Good Times Reconsidered: When Norman Lear Got Woke

If you love TV, then you love Norman Lear, and if you love Norman Lear, you should hurry up and watch “Norman Lear: Just Another Version of You” (available on Netflix), a fascinating documentary retrospective of his career. You’ll learn about the genesis of all of Lear’s hits, but the most interesting segment by far covers “Good Times,” a groundbreaking sitcom that has been both admired and ridiculed, not only by history but by some of its cast members as well.

When Esther Rolle and John Amos signed on to play parents Florida and James Evans, they assumed that Lear’s intention was to tell meaningful stories of the black experience (it wasn’t yet the “African-American” experience), albeit with a comic touch.

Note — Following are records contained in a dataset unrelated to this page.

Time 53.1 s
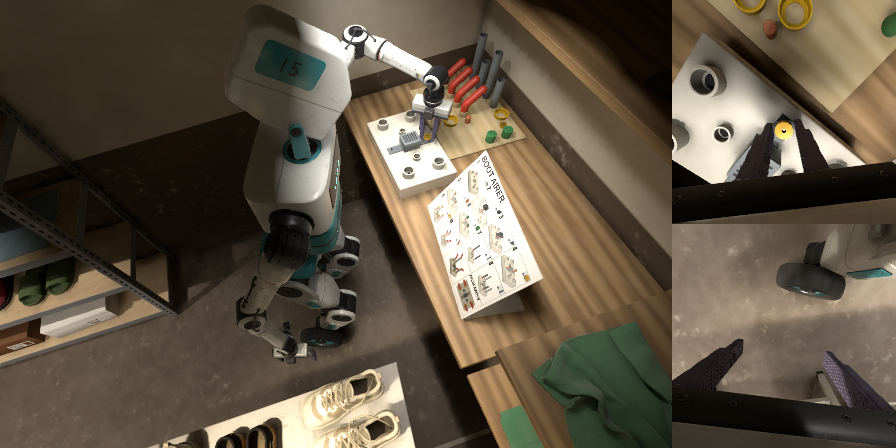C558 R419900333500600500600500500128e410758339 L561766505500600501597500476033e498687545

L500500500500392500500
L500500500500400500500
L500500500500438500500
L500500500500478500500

That may have indeed been his intention, but as Lear ruefully notes, he had to crank out 26 episodes a year and couldn’t stop to have a rap session about every questionable line in the script that Rolle and Amos complained about, even though he knew “a sense of responsibility to their race descended on them.”

Rolle and Amos were both publicly vocal in their disdain for Jimmie J.J. Walker, who played eldest son J.J. His rubber-jointed antics delighted the audience, and once the writers gave him a catchphrase — “Dy-no-MITE!!!” — and put it in every script, the die was cast. “I couldn’t stand it,” the late Rolle says in the documentary. “To make him the most popular black in America was a way of putting us all down. You can have comedy without buffoonery.”

Lear admits to remaining somewhat clueless as tensions mounted. He tried to convince Amos that as a father, son, brother and husband, “I didn’t think there was any difference. We shared the same feelings.” Nope. Amos eventually had enough, and in an excruciating two-parter, his character was killed off, leaving Rolle to play a single mother, a position in which she had explicitly said she did not want to be put.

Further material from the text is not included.